Judgment
- queensheeba86
- Jul 8, 2015
- 2 min read
I'm trying hard not to judge, I can definitely be judgemental but it is something I am actively working on. Last night I was tested.
I was doing a late night shop at my local Coles, which is a mistake for so many reasons. The store is tiny and dingy, the aisles are full of staff stacking shelves and families doing the last minute shop on their way home from work. I'm coming down aisle three when I hear a scream, a full on toddler tantrum, I winced, I thought about skipping the aisle, then I realised I was being judgy and I had no idea what was going on. I came around the corner and I was faced with a 3, maybe 4 year old boy, in his pyjamas and crying hysterically. Not being a Mum yet I wasn't sure what to do, so I stopped and thought "what would my Mum do?" she would make sure the little boy was ok. I left my trolley and squatted down beside him, tried to find out where his Mum had gone, what his name was, anything to calm him down. I got him to the quiet sobbing stage, held his hand to walk him to the front counter when his Mum came around the corner. I don't know what I was expecting, relief? A thank you? Instead I received an icy glare and the kid was dragged down aisle 4 so they could finish shopping. I gave her a weak smile, at least they were together.

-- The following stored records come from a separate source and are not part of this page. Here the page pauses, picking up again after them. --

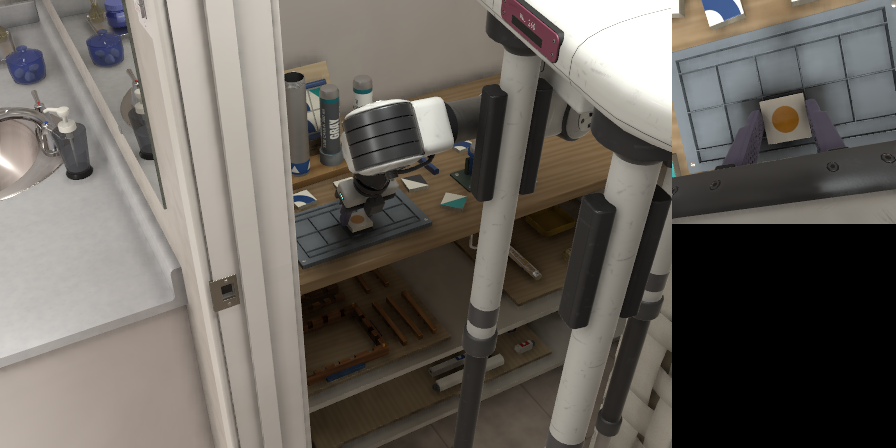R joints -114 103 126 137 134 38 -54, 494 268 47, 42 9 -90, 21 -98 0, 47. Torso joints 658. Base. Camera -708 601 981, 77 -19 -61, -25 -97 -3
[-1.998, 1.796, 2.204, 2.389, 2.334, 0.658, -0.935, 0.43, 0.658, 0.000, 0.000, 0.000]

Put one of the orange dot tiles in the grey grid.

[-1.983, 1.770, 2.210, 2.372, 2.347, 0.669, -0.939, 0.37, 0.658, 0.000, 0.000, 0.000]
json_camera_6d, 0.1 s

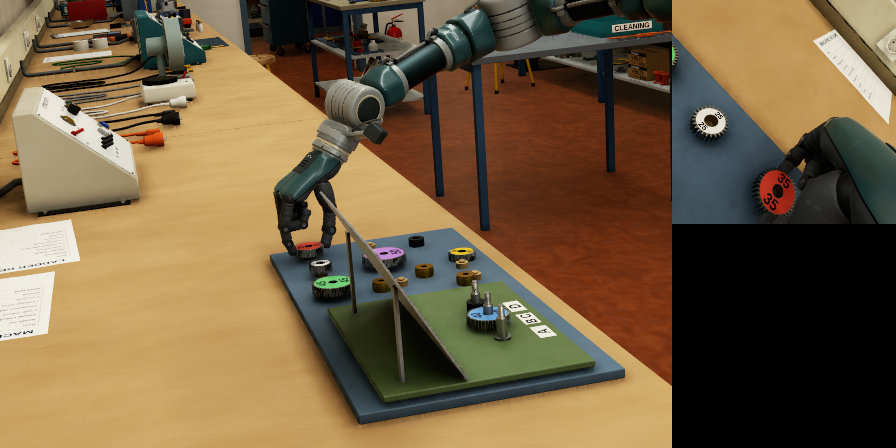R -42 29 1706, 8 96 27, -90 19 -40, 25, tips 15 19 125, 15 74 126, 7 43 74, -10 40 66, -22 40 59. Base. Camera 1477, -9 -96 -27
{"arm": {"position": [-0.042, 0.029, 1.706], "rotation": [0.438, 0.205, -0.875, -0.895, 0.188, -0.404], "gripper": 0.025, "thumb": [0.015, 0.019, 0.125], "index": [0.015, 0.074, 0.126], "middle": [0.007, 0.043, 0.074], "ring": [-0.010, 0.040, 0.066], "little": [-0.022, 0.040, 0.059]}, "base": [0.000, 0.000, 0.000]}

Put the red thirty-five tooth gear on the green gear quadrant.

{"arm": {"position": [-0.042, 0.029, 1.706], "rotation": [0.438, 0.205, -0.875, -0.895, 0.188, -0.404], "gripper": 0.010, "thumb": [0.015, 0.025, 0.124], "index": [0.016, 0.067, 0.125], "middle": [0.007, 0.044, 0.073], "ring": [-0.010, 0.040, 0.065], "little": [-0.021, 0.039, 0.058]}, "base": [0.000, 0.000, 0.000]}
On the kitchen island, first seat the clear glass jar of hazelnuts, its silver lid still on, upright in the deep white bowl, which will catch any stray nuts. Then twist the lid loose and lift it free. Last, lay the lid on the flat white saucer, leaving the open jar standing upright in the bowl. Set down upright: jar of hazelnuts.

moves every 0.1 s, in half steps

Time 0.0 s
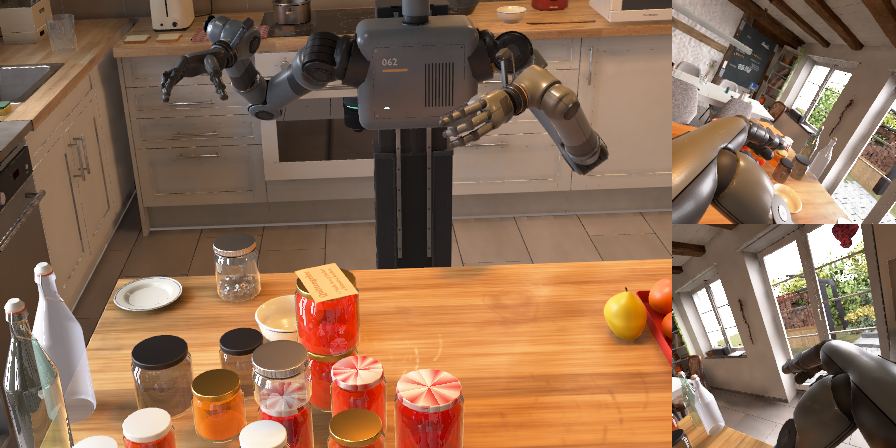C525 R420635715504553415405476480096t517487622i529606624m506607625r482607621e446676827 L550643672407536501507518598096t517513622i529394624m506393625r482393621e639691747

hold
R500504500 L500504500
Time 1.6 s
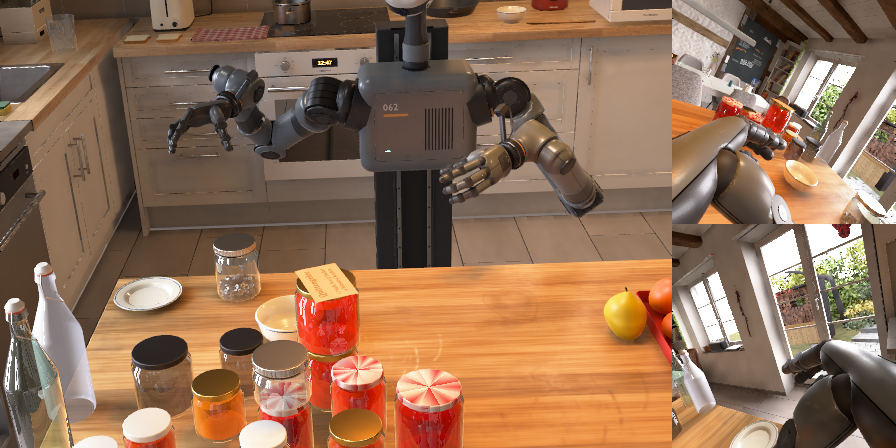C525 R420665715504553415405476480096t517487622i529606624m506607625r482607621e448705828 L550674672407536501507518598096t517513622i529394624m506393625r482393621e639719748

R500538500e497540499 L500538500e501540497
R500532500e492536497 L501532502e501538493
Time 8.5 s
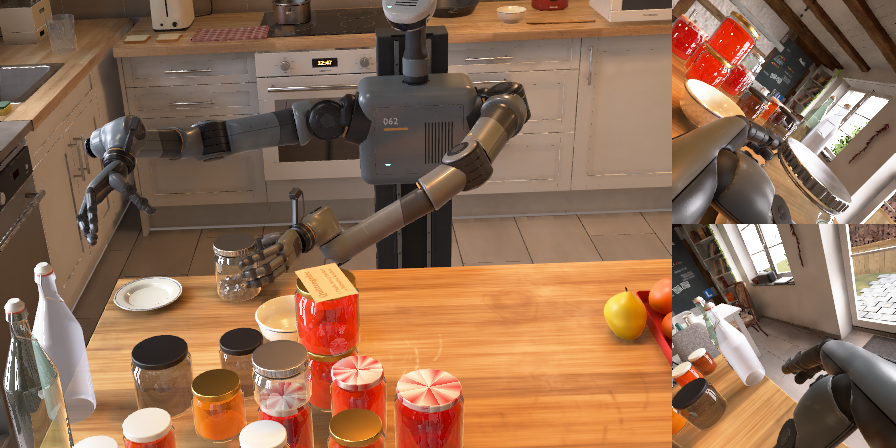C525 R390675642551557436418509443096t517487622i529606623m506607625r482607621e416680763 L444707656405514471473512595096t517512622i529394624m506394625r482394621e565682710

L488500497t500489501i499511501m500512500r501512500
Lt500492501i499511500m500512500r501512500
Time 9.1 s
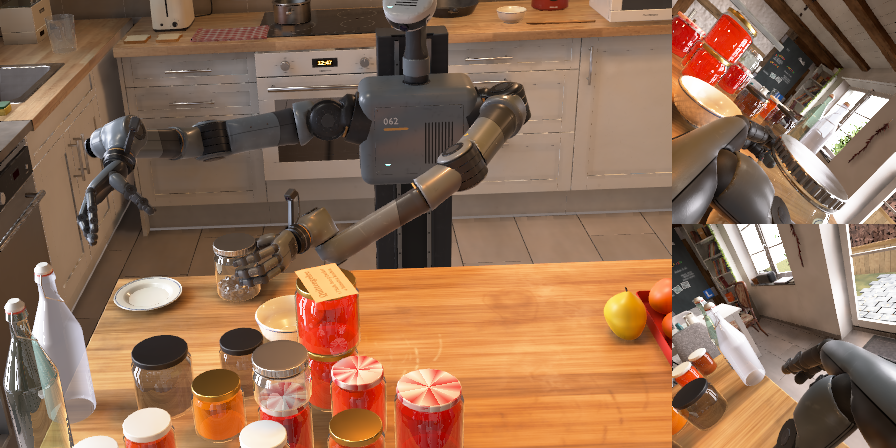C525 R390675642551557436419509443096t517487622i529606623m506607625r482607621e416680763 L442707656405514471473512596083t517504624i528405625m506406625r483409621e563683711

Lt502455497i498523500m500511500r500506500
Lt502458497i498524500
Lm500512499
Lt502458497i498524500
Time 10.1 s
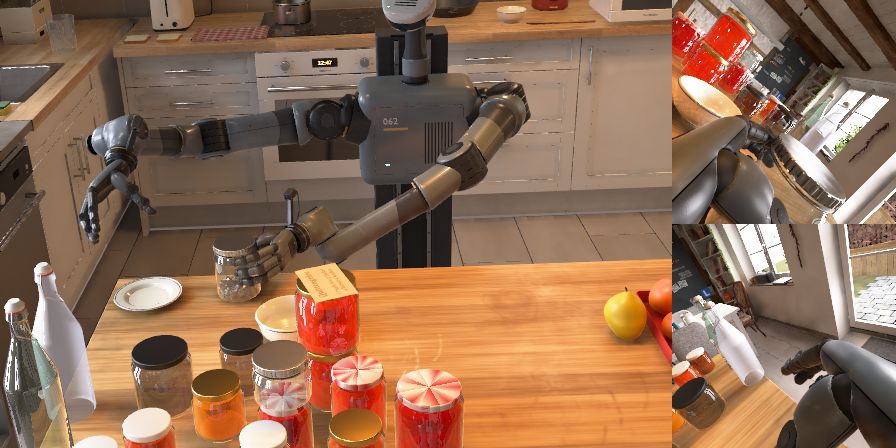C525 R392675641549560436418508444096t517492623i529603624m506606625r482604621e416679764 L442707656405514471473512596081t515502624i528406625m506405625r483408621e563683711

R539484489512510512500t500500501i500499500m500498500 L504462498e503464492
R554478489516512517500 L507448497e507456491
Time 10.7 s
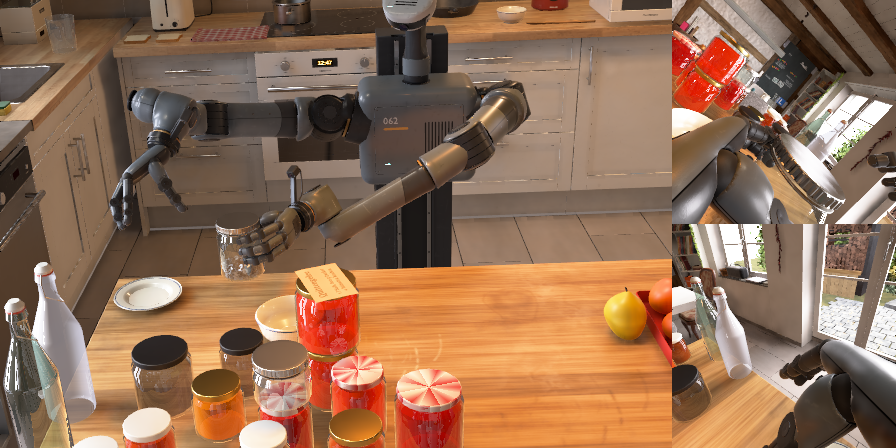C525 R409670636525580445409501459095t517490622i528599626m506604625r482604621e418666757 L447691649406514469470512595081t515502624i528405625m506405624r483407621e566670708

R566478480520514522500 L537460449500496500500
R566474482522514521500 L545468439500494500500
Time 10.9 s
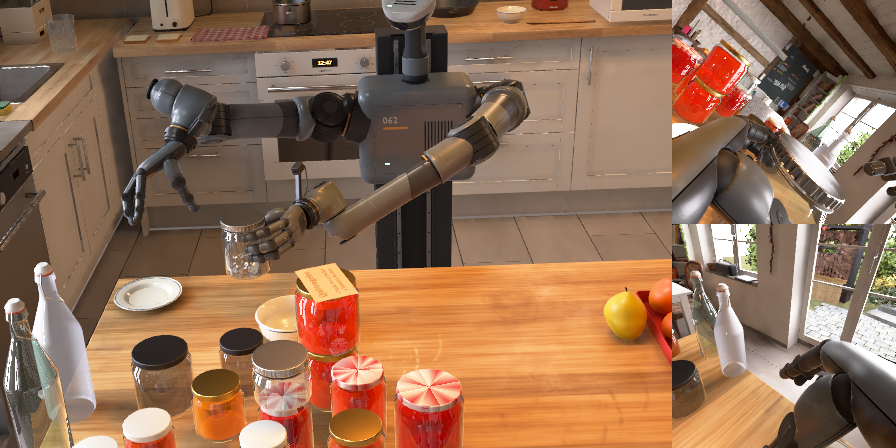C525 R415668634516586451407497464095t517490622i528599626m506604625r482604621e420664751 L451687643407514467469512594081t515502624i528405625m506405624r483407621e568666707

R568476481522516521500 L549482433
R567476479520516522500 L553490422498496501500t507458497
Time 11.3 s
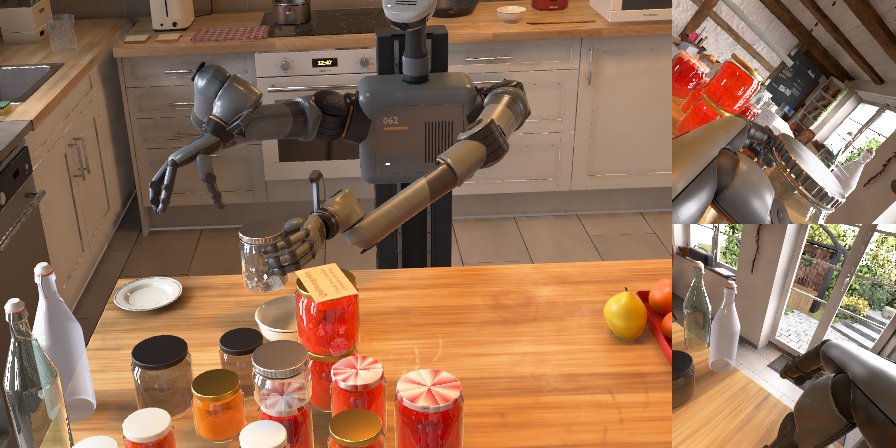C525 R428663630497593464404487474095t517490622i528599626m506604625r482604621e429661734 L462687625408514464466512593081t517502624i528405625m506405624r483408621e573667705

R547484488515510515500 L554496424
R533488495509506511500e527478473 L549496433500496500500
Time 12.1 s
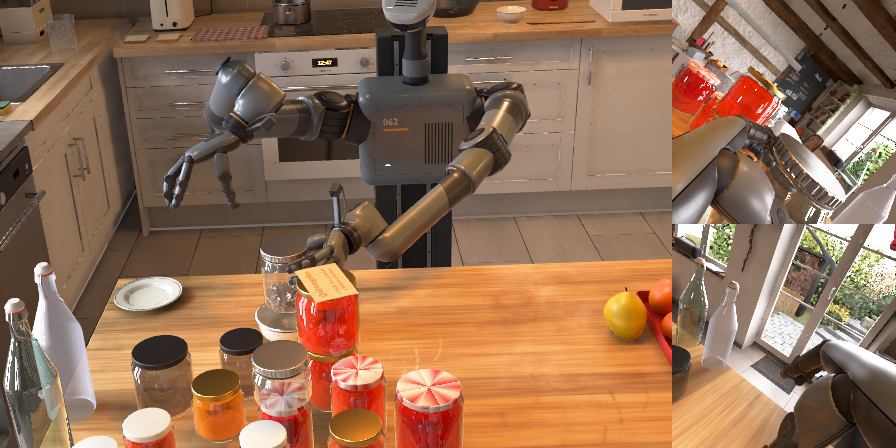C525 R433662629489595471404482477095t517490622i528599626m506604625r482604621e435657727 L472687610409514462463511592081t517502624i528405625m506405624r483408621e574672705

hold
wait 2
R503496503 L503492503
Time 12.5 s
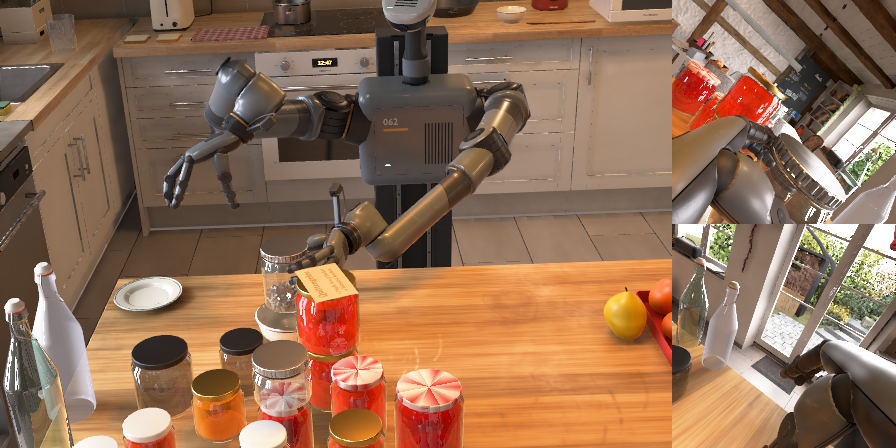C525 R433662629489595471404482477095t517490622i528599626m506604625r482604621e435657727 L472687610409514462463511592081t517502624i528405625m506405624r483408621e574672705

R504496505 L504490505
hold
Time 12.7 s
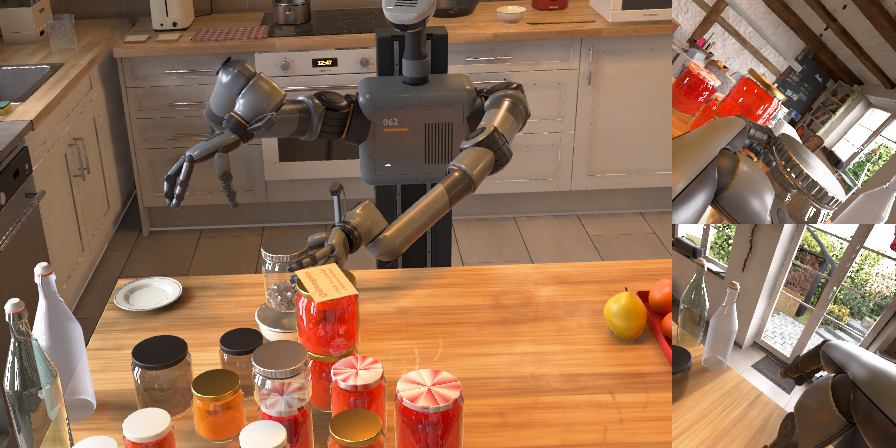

I too went back to my trolley, wondering what on Earth had just happened, had I done the right thing? Should I have kept walking? When another lady came up to me and said she had done the same thing just the other week at a shopping centre, and how terrifying it must have been for the child.
For the child. I had done what was best for the child. The poor Mum was probably stressed out, maybe it happens all the time? Maybe her kid is a runner? Either way it is important to remember everyone is fighting battles we know nothing about so be kind.